The pair were executed without confessing, and the whole trial set a precedent for the Salem witch trials. Since Bury St. Edmunds had accepted so-called spectral evidence as legit, so did Salem. More people died, which is just more proof that kids have always been terrible people.

James VI personally acts as inquisitor

If you think kings and queens would be above this whole witchcraft nonsense, you'd be mistaken. Scotland's James VI (who was also England's James I and the James of the King James Bible) saw dozens of (possibly as many as 200) witches put on trial during his reign, and we're just talking about the area around North Berwick there. According to Historic UK, it all started when he was heading to Denmark to pick up his bride. The entire trip was plagued with storms, and what else could possibly cause storms except witches?

James kicked off a witch hunt, but the details weren't recorded well. We do know he rounded up about 70 women straight away and accused them of dancing up a literal storm on St. Andrew's Kirk. Many died from the torture.

BBC History Magazine says James was so horrified by all the confessions that he decided to oversee the affair personally. He summoned Agnes Sampson to Edinburgh's Holyroodhouse, and when she denied the charges, she was tortured as he watched in "great delight." When Sampson supposedly revealed some intimate details she knew about the king, he became even more obsessed with rooting out these diabolical women. James wrote a book on witchcraft and ordered the publication of Newes from Scotland, a pamphlet designed to add to the witch hype. It worked — Scotland executed around 4,000 witches.

Witchcraft in the French court

It was called the Affair of the Poisons, and according to Clare Colvin and Anne Somerset (via The Independent), the scandal that rocked the court of Louis XIV started in 1676 and didn't end until 34 people were dead.

Historian Benedetta Faedi Duramy writes that it was the French king's fear of finding himself on the receiving end of the poison — and violence that had erupted at his court — that led to the trial of the century. There were a handful of people who found themselves tortured and the like, but since most were commoners, there's no reason to talk about them. Instead, let's talk about Catherine Deshayes, a poor woman who became less poor when her knowledge of poison-making and potions made her hugely popular with a certain sort of person. (The type that wanted someone else dead.) When her home was raided as a part of the king's investigation, they unsurprisingly found all kinds of cauldrons, potions, and ingredients like nail clippings, bone, blood, and all three bodily excretions.

La Voisin, as she was known, was arrested in 1679, and she not only admitted she was into some shady stuff, but that her clientele included the nobility. They were apparently poisoning the heck out of everyone around, so it's not surprising she was burned as a witch in 1680. To be fair, there were probably some actual crimes in all those accusations.

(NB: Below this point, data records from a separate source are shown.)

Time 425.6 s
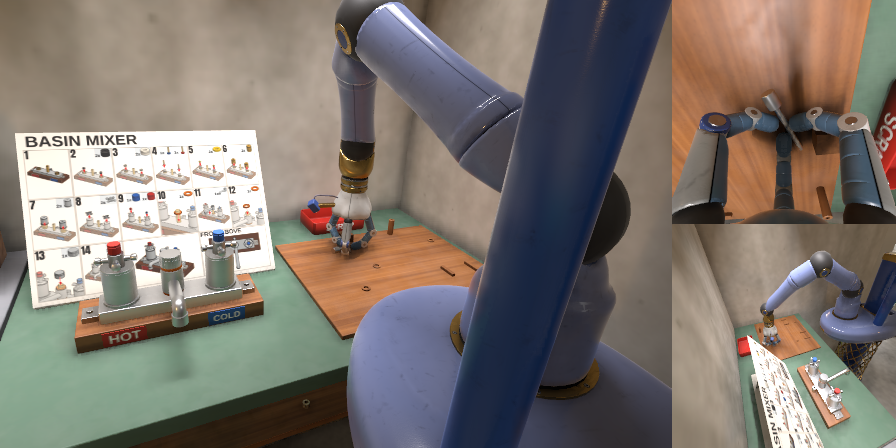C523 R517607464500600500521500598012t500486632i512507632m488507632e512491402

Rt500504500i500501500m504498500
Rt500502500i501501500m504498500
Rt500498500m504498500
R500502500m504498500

Matthew Hopkins becomes a professional witch-finder

Matthew Hopkins was a weird guy, and Historic UK says he started his witch-hunting career in 1644. He had just moved to Essex when he claimed he'd overheard a handful of women discussing their witchy ways, and of the 23 he accused, all died. (Nineteen died at the end of a rope, plus four in prison.) After that, he proclaimed himself Witch-Finder General, put himself at the head of a group of witch-prickers, and set off to find more witches.

He found lots of them, and anyone with a slightly suspicious personality might think his outrageous witch-finding fee had something to do with it. In just two years, he accused, convicted, and ultimately executed around 300 women, raking in hundreds of pounds. That's lottery-style money in the 17th century.

Hopkins perfected a series of tortures during his work and was known for keeping a suspected witch awake for days to push her to the point where she'd confess. The BBC says there were some serious shenanigans going on, too. Hopkins used knives with retractable blades to convince people his witches weren't feeling pain or bleeding when they were stabbed, and eventually, they say people started to catch on to the fact he was a little shady. History isn't sure how he died, although he's reportedly still haunting Mistley Pond. Cursed by a witch, perhaps? One can only hope.